Who Should NOT Buy This
- Absolute beginners with math anxiety: The "figure it out" approach, while brilliant for learning, can be frustrating if you have zero starting point.
- Students needing graded homework for a class: This is a supplement, not your primary textbook.
- People who exclusively learn from long-form video. Brilliant uses short, interactive blocks. If you love 45-minute lectures, you’ll be disappointed.

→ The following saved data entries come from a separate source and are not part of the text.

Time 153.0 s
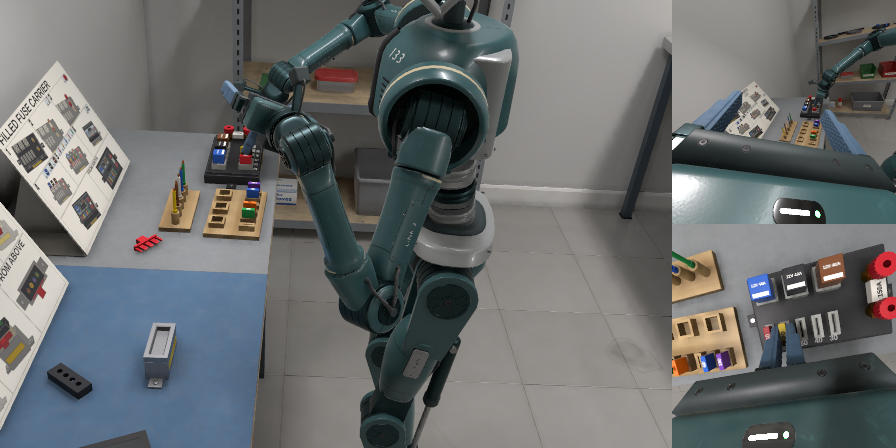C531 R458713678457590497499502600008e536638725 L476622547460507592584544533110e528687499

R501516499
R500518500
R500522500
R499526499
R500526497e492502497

Cheaper or Better Alternatives
| Alternative | Price | My Take |
|---|---|---|
| edX / Coursera | Varies (often free to audit) | Better for structured, university-style courses with certificates. Worse for building hands-on, moment-to-moment intuition. |
| Khan Academy | Free | The gold standard for free, curriculum-aligned learning. More traditional (video + exercise) and aimed at K-12/early college. Lacks Brilliant's "aha!" puzzle design. |
| YouTube | Free | An ocean of lectures. Completely passive. Great for explanations, terrible for ensuring you actually understand and can apply the concepts. |
| Books & Practice Problems | One-time cost | The classic, unbeatable for depth. Requires immense self-discipline. Brilliant provides the structure and interactive elements books can't. |
Check out our Babbel review for comparison. Check out our Codecademy Pro review for comparison.
Final Verdict
worthit. In a market flooded with content that confuses information transfer with education, Brilliant stands apart by making you work for the knowledge. It’s a cognitive gym. The biggest annoyance is the baffling reality that the mobile app experience is often smoother and more engaging than the desktop browser version—a rare misstep in a world that usually neglects mobile. Despite that, if you engage with it consistently, you will get smarter. That’s a promise very few apps can keep. What surprised me most after using it for six months: I stopped using it daily but the thinking patterns stuck. I catch myself approaching spreadsheet problems differently, estimating probabilities more carefully, spotting logical fallacies in articles I read. Brilliant doesn't teach you math — it rewires how you approach problems. That's worth more than $150/year, and it's the rare subscription where the value persists even after you cancel.
FAQ
Is this good for kids/teens?
Yes, particularly for motivated, curious teens. The interactive style is great, but younger kids might need guidance.
Can I learn advanced topics like machine learning here?
You can learn the foundational math and logic behind ML incredibly well. For specific coding implementation, you'll need other resources.
Is the annual subscription necessary?
Monthly is more expensive. Commit to a year if you're serious. Progress is cumulative, and dipping in for a month won't yield the same rewiring effect.